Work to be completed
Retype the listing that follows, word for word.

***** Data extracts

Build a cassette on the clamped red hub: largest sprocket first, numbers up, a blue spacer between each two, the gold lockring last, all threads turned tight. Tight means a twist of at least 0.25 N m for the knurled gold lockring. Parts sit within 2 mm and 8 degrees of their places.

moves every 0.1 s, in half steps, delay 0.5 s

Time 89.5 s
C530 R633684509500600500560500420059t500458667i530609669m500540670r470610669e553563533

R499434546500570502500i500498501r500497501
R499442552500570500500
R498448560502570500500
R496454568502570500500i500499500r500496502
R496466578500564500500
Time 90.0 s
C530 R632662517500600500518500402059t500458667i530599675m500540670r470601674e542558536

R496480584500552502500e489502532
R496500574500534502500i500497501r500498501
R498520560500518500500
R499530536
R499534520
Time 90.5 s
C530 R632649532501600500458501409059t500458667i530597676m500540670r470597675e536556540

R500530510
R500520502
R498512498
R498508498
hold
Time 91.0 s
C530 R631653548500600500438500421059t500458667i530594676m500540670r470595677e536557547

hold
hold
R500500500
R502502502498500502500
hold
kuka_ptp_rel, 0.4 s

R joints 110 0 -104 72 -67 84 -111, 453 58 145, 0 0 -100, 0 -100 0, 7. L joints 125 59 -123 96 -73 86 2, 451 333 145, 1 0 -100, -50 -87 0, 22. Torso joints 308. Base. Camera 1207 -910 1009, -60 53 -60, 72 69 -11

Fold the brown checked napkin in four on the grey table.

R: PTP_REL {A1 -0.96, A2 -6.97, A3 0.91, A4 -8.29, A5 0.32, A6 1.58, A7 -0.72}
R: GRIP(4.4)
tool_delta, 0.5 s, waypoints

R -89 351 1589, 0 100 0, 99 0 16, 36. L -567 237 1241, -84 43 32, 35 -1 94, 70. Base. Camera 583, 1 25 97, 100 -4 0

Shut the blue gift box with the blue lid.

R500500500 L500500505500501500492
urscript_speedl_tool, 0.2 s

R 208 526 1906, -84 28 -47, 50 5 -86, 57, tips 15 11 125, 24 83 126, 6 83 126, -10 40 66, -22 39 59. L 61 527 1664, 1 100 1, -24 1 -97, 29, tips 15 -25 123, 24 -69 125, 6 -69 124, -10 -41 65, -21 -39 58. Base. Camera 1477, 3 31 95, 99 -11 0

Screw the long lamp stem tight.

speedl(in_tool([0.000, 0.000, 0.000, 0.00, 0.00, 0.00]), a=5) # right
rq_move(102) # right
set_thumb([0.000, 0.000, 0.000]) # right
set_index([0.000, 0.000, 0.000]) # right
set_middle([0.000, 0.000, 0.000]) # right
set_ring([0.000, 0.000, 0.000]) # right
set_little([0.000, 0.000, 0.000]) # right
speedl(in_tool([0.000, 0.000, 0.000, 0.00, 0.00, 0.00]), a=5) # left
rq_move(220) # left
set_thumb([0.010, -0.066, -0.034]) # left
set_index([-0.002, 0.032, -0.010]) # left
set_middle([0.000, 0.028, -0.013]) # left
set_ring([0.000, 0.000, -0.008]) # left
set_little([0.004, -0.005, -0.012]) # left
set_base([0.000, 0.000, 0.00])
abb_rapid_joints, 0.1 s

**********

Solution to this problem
Build a cassette on the clamped red hub: largest sprocket first, numbers up, a blue spacer between each two, the gold lockring last, all threads turned tight. Tight means a twist of at least 0.25 N m for the knurled gold lockring. Parts sit within 2 mm and 8 degrees of their places.

moves every 0.1 s, in half steps, delay 0.5 s

Time 89.5 s
C530 R633684509500600500560500420059t500458667i530609669m500540670r470610669e553563533

R499434546500570502500i500498501r500497501
R499442552500570500500
R498448560502570500500
R496454568502570500500i500499500r500496502
R496466578500564500500
Time 90.0 s
C530 R632662517500600500518500402059t500458667i530599675m500540670r470601674e542558536

R496480584500552502500e489502532
R496500574500534502500i500497501r500498501
R498520560500518500500
R499530536
R499534520
Time 90.5 s
C530 R632649532501600500458501409059t500458667i530597676m500540670r470597675e536556540

R500530510
R500520502
R498512498
R498508498
hold
Time 91.0 s
C530 R631653548500600500438500421059t500458667i530594676m500540670r470595677e536557547

hold
hold
R500500500
R502502502498500502500
hold
kuka_ptp_rel, 0.4 s

R joints 110 0 -104 72 -67 84 -111, 453 58 145, 0 0 -100, 0 -100 0, 7. L joints 125 59 -123 96 -73 86 2, 451 333 145, 1 0 -100, -50 -87 0, 22. Torso joints 308. Base. Camera 1207 -910 1009, -60 53 -60, 72 69 -11

Fold the brown checked napkin in four on the grey table.

R: PTP_REL {A1 -0.96, A2 -6.97, A3 0.91, A4 -8.29, A5 0.32, A6 1.58, A7 -0.72}
R: GRIP(4.4)
tool_delta, 0.5 s, waypoints

R -89 351 1589, 0 100 0, 99 0 16, 36. L -567 237 1241, -84 43 32, 35 -1 94, 70. Base. Camera 583, 1 25 97, 100 -4 0

Shut the blue gift box with the blue lid.

R500500500 L500500505500501500492
urscript_speedl_tool, 0.2 s

R 208 526 1906, -84 28 -47, 50 5 -86, 57, tips 15 11 125, 24 83 126, 6 83 126, -10 40 66, -22 39 59. L 61 527 1664, 1 100 1, -24 1 -97, 29, tips 15 -25 123, 24 -69 125, 6 -69 124, -10 -41 65, -21 -39 58. Base. Camera 1477, 3 31 95, 99 -11 0

Screw the long lamp stem tight.

speedl(in_tool([0.000, 0.000, 0.000, 0.00, 0.00, 0.00]), a=5) # right
rq_move(102) # right
set_thumb([0.000, 0.000, 0.000]) # right
set_index([0.000, 0.000, 0.000]) # right
set_middle([0.000, 0.000, 0.000]) # right
set_ring([0.000, 0.000, 0.000]) # right
set_little([0.000, 0.000, 0.000]) # right
speedl(in_tool([0.000, 0.000, 0.000, 0.00, 0.00, 0.00]), a=5) # left
rq_move(220) # left
set_thumb([0.010, -0.066, -0.034]) # left
set_index([-0.002, 0.032, -0.010]) # left
set_middle([0.000, 0.028, -0.013]) # left
set_ring([0.000, 0.000, -0.008]) # left
set_little([0.004, -0.005, -0.012]) # left
set_base([0.000, 0.000, 0.00])
abb_rapid_joints, 0.1 s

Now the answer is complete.